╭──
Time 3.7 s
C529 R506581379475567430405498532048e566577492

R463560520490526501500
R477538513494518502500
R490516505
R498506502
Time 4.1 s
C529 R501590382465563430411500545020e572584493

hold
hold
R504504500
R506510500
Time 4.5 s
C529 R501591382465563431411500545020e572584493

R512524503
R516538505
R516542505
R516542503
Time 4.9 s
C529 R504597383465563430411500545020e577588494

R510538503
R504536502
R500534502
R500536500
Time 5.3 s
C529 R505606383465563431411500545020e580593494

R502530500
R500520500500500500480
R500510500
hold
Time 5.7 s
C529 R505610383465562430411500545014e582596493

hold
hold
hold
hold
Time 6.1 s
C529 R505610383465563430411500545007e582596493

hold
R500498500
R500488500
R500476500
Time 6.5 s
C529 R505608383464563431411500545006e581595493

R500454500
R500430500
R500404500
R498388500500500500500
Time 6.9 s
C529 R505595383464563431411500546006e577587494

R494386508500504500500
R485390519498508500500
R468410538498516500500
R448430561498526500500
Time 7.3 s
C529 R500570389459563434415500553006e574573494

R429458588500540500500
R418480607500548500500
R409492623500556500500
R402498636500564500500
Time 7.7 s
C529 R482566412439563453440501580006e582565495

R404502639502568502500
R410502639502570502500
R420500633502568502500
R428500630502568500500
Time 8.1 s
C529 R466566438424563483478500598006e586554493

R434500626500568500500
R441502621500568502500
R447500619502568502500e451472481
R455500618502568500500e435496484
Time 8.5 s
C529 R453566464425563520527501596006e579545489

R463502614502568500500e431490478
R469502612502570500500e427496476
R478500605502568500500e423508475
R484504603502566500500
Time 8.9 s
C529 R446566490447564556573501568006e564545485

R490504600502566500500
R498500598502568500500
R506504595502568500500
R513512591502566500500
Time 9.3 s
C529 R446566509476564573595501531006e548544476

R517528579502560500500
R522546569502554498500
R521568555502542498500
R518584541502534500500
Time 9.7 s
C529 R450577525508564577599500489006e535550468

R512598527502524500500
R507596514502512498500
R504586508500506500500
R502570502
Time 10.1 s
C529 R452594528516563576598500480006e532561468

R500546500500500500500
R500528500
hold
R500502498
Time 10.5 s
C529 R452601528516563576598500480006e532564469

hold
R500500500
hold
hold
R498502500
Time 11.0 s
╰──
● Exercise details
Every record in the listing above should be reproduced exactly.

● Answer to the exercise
Time 3.7 s
C529 R506581379475567430405498532048e566577492

R463560520490526501500
R477538513494518502500
R490516505
R498506502
Time 4.1 s
C529 R501590382465563430411500545020e572584493

hold
hold
R504504500
R506510500
Time 4.5 s
C529 R501591382465563431411500545020e572584493

R512524503
R516538505
R516542505
R516542503
Time 4.9 s
C529 R504597383465563430411500545020e577588494

R510538503
R504536502
R500534502
R500536500
Time 5.3 s
C529 R505606383465563431411500545020e580593494

R502530500
R500520500500500500480
R500510500
hold
Time 5.7 s
C529 R505610383465562430411500545014e582596493

hold
hold
hold
hold
Time 6.1 s
C529 R505610383465563430411500545007e582596493

hold
R500498500
R500488500
R500476500
Time 6.5 s
C529 R505608383464563431411500545006e581595493

R500454500
R500430500
R500404500
R498388500500500500500
Time 6.9 s
C529 R505595383464563431411500546006e577587494

R494386508500504500500
R485390519498508500500
R468410538498516500500
R448430561498526500500
Time 7.3 s
C529 R500570389459563434415500553006e574573494

R429458588500540500500
R418480607500548500500
R409492623500556500500
R402498636500564500500
Time 7.7 s
C529 R482566412439563453440501580006e582565495

R404502639502568502500
R410502639502570502500
R420500633502568502500
R428500630502568500500
Time 8.1 s
C529 R466566438424563483478500598006e586554493

R434500626500568500500
R441502621500568502500
R447500619502568502500e451472481
R455500618502568500500e435496484
Time 8.5 s
C529 R453566464425563520527501596006e579545489

R463502614502568500500e431490478
R469502612502570500500e427496476
R478500605502568500500e423508475
R484504603502566500500
Time 8.9 s
C529 R446566490447564556573501568006e564545485

R490504600502566500500
R498500598502568500500
R506504595502568500500
R513512591502566500500
Time 9.3 s
C529 R446566509476564573595501531006e548544476

R517528579502560500500
R522546569502554498500
R521568555502542498500
R518584541502534500500
Time 9.7 s
C529 R450577525508564577599500489006e535550468

R512598527502524500500
R507596514502512498500
R504586508500506500500
R502570502
Time 10.1 s
C529 R452594528516563576598500480006e532561468

R500546500500500500500
R500528500
hold
R500502498
Time 10.5 s
C529 R452601528516563576598500480006e532564469

hold
R500500500
hold
hold
R498502500
Time 11.0 s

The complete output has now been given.